Here's our same chat application from above, implemented in LangChain:

from langchain_core.messages import HumanMessage, SystemMessage
from langchain_openai import ChatOpenAI

model = ChatOpenAI(model="gpt-4")

messages = [
    HumanMessage(content="Say this is a test"),
]

model.invoke(messages)

And with LangChain, you get a lot more than just Chat. Imagine you want to make a RAG application to extend the model's knowledge with some of your own internal data. Well, LangChain has useful utilities for the chunking, storing, and searching that is necessary for this:

import bs4
from langchain import hub
from langchain_chroma import Chroma
from langchain_community.document_loaders import WebBaseLoader
from langchain_core.output_parsers import StrOutputParser
from langchain_core.runnables import RunnablePassthrough
from langchain_openai import OpenAIEmbeddings
from langchain_text_splitters import RecursiveCharacterTextSplitter

# Load, chunk and index the contents of the blog.
loader = WebBaseLoader(
    web_paths=("https://lilianweng.github.io/posts/2023-06-23-agent/",),
    bs_kwargs=dict(
        parse_only=bs4.SoupStrainer(
            class_=("post-content", "post-title", "post-header")
        )
    ),
)
docs = loader.load()

text_splitter = RecursiveCharacterTextSplitter(chunk_size=1000, chunk_overlap=200)
splits = text_splitter.split_documents(docs)
vectorstore = Chroma.from_documents(documents=splits, embedding=OpenAIEmbeddings())

# Retrieve and generate using the relevant snippets of the blog.
retriever = vectorstore.as_retriever()
prompt = hub.pull("rlm/rag-prompt")

def format_docs(docs):
    return "\n\n".join(doc.page_content for doc in docs)

rag_chain = (
    {"context": retriever | format_docs, "question": RunnablePassthrough()}
    | prompt
    | llm
    | StrOutputParser()
)

rag_chain.invoke("What is Task Decomposition?")

Level 2 LLM integration libraries fundamentally have the goal of making common use cases easier. In post 2 in this series, we'll explore these use cases in more detail.

Notable Lack of First-Class Level 2 Frameworks

Notably, while both OpenAI and Anthropic have level 1 libraries (openai and anthropic respectively), no major AI lab has a level 2 LLM integration library.

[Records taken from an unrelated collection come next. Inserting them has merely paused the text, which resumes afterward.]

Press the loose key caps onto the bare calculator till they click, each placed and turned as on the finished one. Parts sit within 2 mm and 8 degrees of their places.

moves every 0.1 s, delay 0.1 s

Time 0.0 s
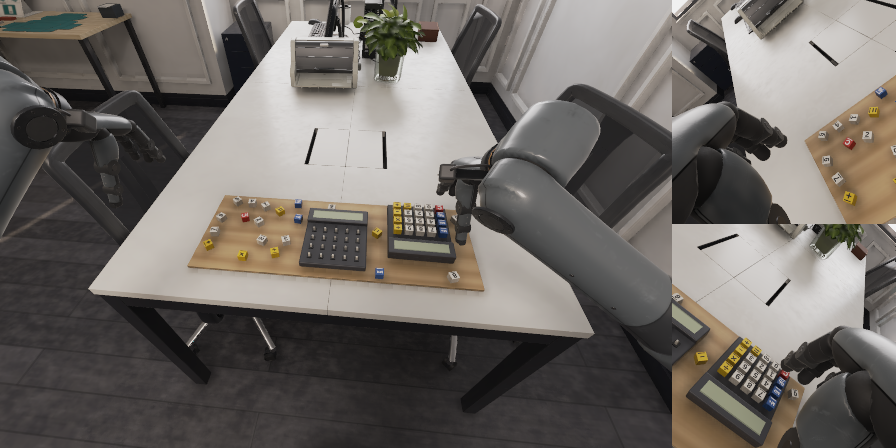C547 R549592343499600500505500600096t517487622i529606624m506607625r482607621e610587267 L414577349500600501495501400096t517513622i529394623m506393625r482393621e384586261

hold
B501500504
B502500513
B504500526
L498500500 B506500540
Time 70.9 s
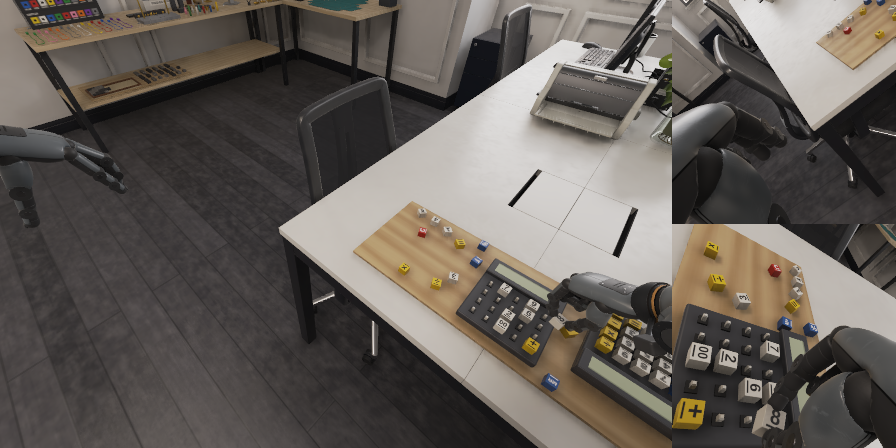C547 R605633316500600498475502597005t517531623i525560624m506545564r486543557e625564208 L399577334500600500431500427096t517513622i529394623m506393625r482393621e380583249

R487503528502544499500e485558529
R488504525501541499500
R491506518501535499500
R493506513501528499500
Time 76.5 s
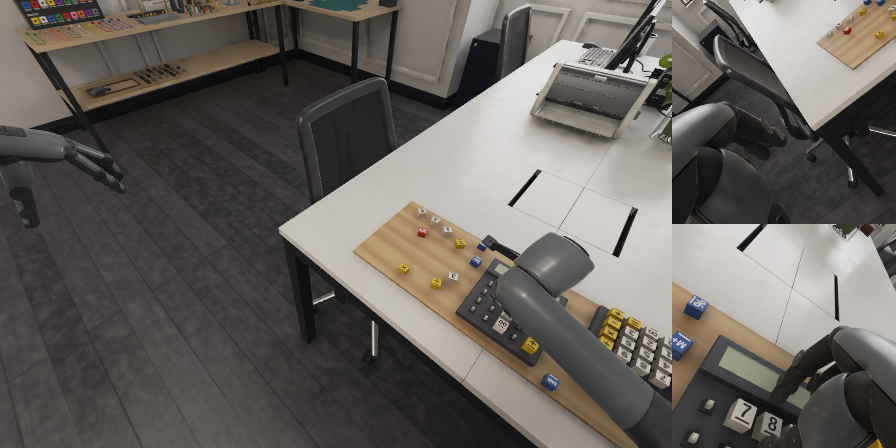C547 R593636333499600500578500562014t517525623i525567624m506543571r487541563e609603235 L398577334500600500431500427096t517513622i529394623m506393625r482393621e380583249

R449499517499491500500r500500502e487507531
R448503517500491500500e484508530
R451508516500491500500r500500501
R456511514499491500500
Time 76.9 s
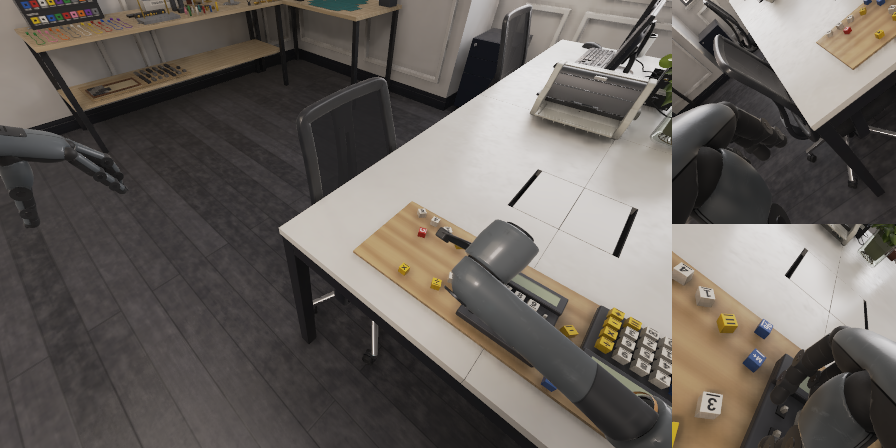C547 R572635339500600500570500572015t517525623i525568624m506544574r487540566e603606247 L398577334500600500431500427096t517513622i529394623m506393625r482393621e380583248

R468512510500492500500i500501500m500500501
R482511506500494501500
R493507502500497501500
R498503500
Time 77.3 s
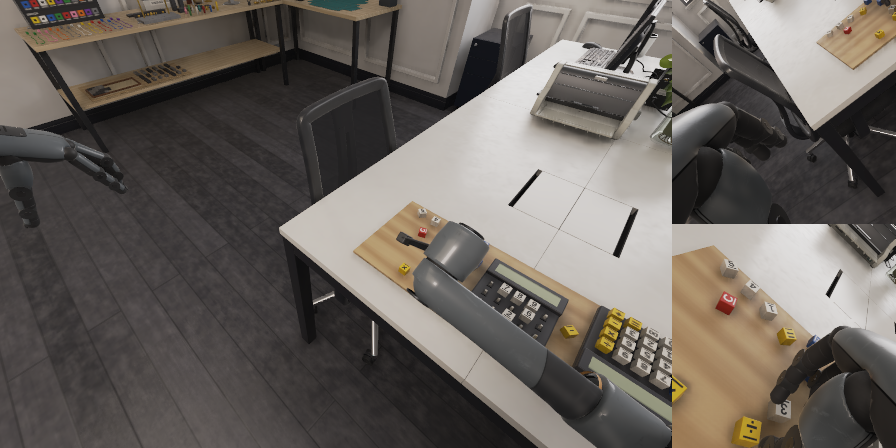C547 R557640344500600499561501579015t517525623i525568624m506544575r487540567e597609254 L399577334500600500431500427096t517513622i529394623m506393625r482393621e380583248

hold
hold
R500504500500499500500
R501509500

Your author speculates that this is a function of resources and focus: the battle is currently being fought on model quality (and hopefully safety).

But the use cases of LLMs are much more defined than they were even a year ago. And as such, it's wonth considering what it would look like if OpenAI or Anthropic built a level 2 library themselves.

Conclusion

A level 0 LLM library isn’t much of a library at all - it’s just raw requests to the model API. A level 1 LLM library gives you a wrapper around the model API while remaining application agnostic. A level 2 LLM library gives you utility functions to make building common LLM applications (some RAG app) easier.

In the next blog post, we'll put on our product design hats and ask ourselves what users really want from level 2 LLM integration libraries. From there, we'll be prepared to design a level 2 library, pretending that we were OpenAI or Anthropic. Gulp!